老夏马上用北京话说:你丫危急时刻说话(huà )还挺押韵。
第一次真正去远一点的地方是一个人去北京,那时候坐上火车真(zhēn )是感触不已,真有点少女怀春的样子,看窗外景物慢慢(màn )移动,然后只身去往(wǎng )一个陌生的地方,连下了火车去什么地方都不知道。以(yǐ )后陆(lù )陆续续坐了几次(cì )火车,发现坐火车的诸多坏处,比如我睡觉的时候最不(bú )喜欢有人打呼噜,还有大站小站都要停,恨不得看见路边插了个杆子都要停(tíng )一停,虽然坐火车有很多所谓的情趣,但是我想所有声(shēng )称自己喜欢坐火车旅(lǚ )行的人八成是因为买不起飞机票,就如同所有声称车只(zhī )是一(yī )个代步工具只要能挪动就可以不必追求豪华舒适品牌之类的人只是没钱(qián )买好车一样,不信送他一个奔驰宝马沃尔沃看他要不要。

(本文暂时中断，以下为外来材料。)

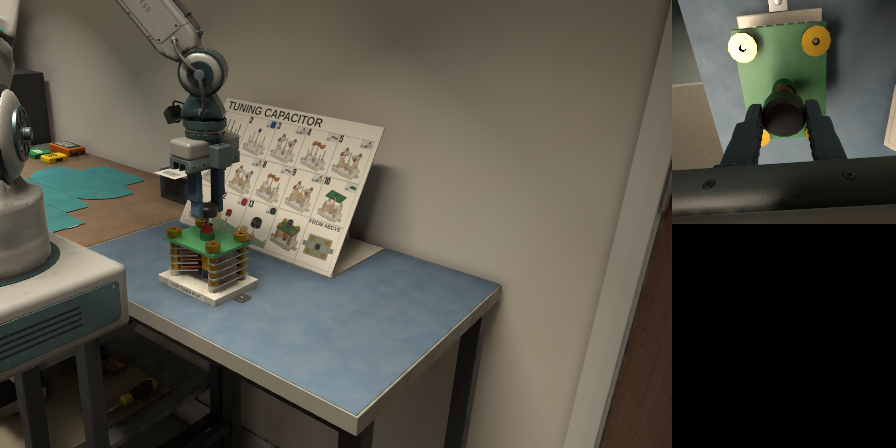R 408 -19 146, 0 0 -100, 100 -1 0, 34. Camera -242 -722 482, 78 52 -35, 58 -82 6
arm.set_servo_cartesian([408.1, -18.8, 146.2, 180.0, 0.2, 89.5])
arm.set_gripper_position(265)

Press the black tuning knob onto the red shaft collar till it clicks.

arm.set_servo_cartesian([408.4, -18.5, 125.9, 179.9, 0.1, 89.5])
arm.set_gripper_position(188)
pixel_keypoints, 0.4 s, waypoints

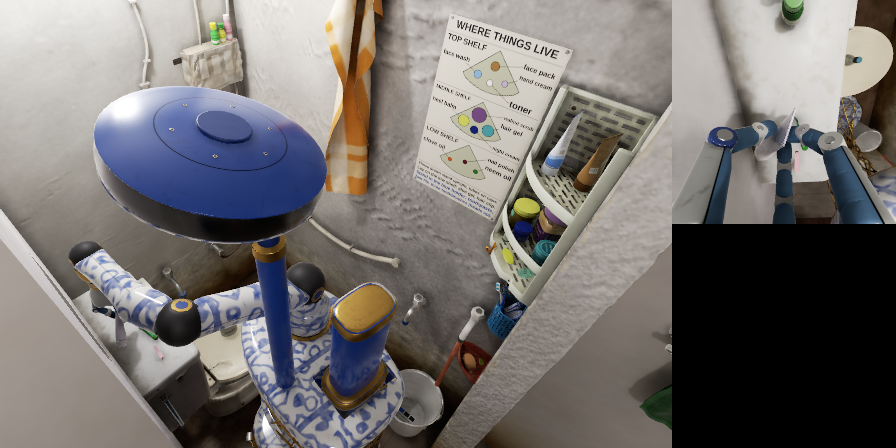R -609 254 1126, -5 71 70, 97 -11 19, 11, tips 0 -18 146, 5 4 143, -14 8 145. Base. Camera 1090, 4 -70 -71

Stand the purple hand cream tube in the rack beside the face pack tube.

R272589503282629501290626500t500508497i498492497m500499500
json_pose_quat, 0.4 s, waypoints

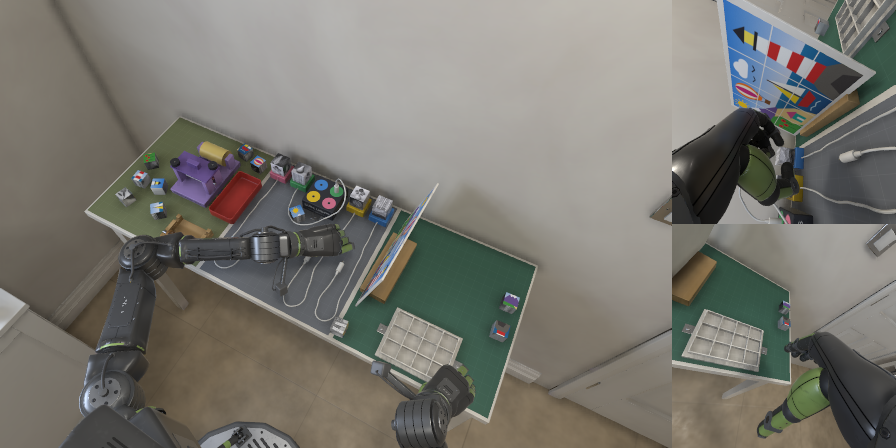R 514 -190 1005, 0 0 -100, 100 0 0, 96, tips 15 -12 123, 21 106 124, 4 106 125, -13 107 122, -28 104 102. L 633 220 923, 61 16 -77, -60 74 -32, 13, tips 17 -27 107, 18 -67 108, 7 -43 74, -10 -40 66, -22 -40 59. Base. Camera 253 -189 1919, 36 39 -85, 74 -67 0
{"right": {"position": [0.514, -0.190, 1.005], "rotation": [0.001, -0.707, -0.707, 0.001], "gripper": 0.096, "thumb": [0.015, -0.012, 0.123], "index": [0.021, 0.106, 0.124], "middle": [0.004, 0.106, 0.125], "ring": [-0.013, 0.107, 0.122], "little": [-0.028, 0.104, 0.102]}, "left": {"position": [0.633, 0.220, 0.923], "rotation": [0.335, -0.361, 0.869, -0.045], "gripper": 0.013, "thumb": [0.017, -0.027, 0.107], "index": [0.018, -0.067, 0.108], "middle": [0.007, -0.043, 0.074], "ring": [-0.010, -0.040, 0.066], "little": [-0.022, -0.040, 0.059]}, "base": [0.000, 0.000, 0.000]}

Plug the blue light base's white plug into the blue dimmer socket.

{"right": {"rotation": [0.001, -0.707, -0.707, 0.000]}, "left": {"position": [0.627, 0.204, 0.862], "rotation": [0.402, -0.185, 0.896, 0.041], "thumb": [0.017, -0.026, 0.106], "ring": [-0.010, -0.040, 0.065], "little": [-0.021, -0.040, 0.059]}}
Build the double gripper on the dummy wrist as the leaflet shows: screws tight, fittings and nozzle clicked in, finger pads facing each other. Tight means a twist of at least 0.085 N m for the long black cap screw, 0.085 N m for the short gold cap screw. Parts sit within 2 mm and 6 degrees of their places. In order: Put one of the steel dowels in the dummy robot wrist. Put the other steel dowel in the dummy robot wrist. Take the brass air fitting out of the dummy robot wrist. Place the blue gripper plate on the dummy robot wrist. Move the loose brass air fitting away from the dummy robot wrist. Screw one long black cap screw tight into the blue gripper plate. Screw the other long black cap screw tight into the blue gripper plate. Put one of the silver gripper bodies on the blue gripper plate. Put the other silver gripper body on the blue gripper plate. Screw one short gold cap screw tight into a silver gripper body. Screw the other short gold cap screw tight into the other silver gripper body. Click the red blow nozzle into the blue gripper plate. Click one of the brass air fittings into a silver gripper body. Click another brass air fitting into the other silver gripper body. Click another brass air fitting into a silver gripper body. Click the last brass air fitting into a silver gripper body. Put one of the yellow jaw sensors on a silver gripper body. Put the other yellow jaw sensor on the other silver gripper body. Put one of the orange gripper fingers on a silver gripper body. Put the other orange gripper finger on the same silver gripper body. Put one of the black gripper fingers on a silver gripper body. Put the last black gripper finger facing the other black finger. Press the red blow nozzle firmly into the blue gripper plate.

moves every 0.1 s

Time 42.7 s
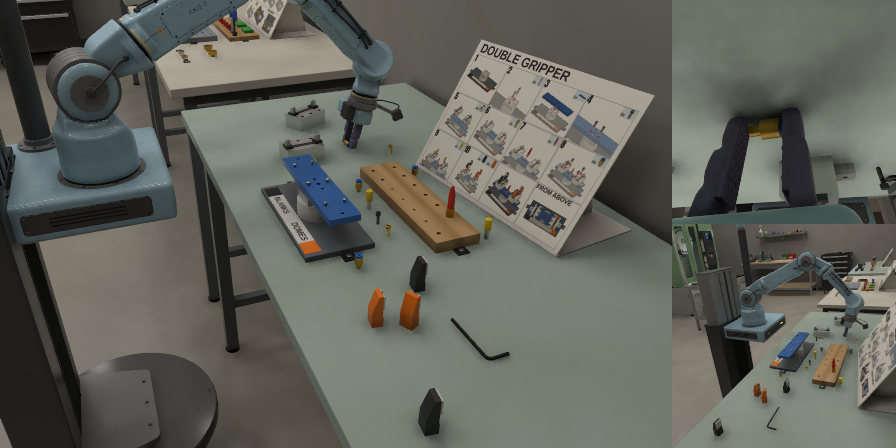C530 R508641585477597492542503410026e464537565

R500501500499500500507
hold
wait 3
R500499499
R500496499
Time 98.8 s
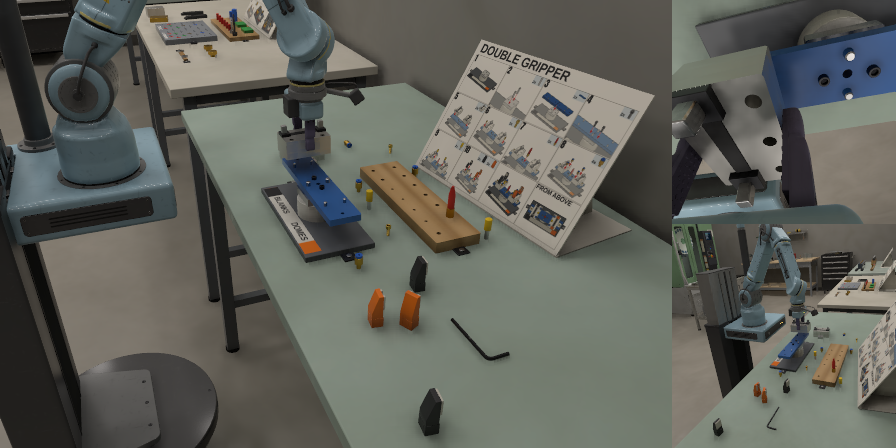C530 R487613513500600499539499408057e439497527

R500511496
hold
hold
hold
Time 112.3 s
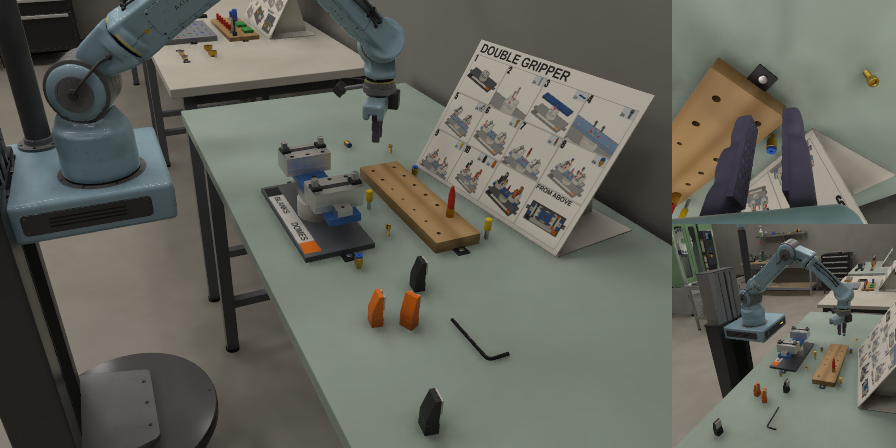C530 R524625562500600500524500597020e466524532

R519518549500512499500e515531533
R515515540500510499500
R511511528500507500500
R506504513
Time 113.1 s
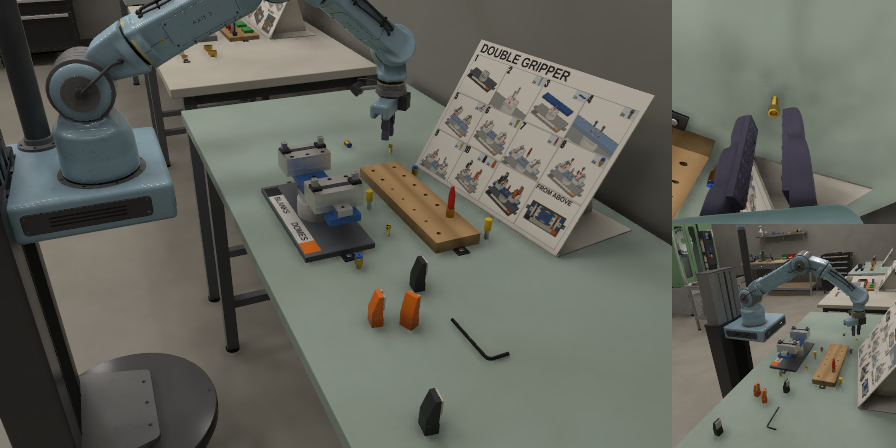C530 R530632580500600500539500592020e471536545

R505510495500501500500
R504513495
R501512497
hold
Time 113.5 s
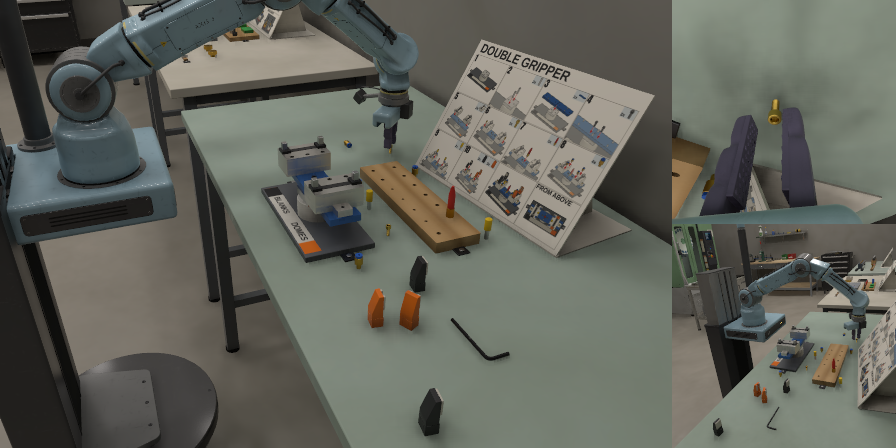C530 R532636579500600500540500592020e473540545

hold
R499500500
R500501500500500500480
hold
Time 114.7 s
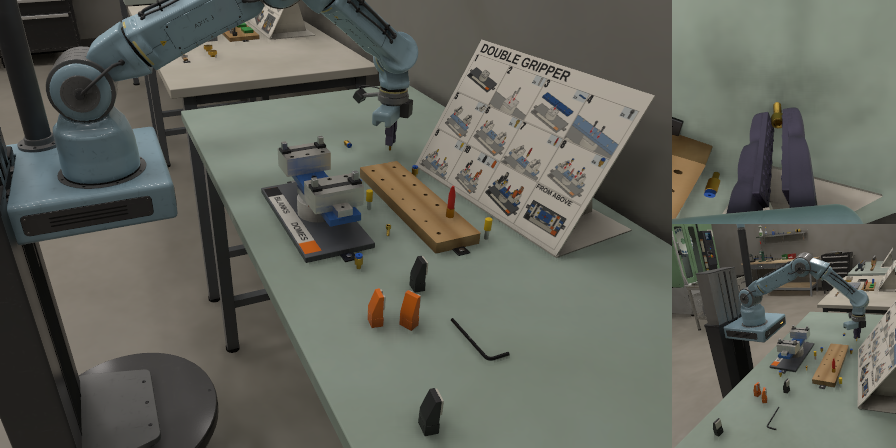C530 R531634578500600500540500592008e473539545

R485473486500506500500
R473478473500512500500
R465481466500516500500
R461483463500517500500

还有一个家伙近视(shì ),没看见前面卡车是装了钢板的,结果被钢筋削掉脑袋(dài ),但是这家伙还不依(yī )不饶,车子始终向前冲去。据说当时的卡车司机平静地(dì )说:那人厉害,没头了都开这么快。
然后我呆在家里非常长一段时间,觉得(dé )对什么都失去兴趣,没有什么可以让我激动万分,包括出入各种场合,和各(gè )种各样的人打交道,我总是竭力避免遇见陌生人,然而(ér )身边却全是千奇百怪(guài )的陌生面孔。
而这样的环境最适合培养诗人。很多中文(wén )系的(de )家伙发现写小说太长,没有前途,还是写诗比较符合国情,于是在校刊(kān )上出现很多让人昏厥的诗歌,其中有一首被大家传为美谈,诗的具体内容是(shì ):
这样的车没有几人可以忍受,我则是将音量调大,疯(fēng )子一样赶路,争取早(zǎo )日到达目的地可以停车熄火。这样我想能有本领安然坐(zuò )上此(cǐ )车的估计只剩下纺织厂女工了。
其实离开上海对我并没有什么特殊的意(yì )义,只是有一天我在淮海路上行走,突然发现,原来这(zhè )个淮海路不是属于我(wǒ )的而是属于大家的。于是离开上海的愿望越发强烈。这(zhè )很奇怪。可能属于一(yī )种心理变态。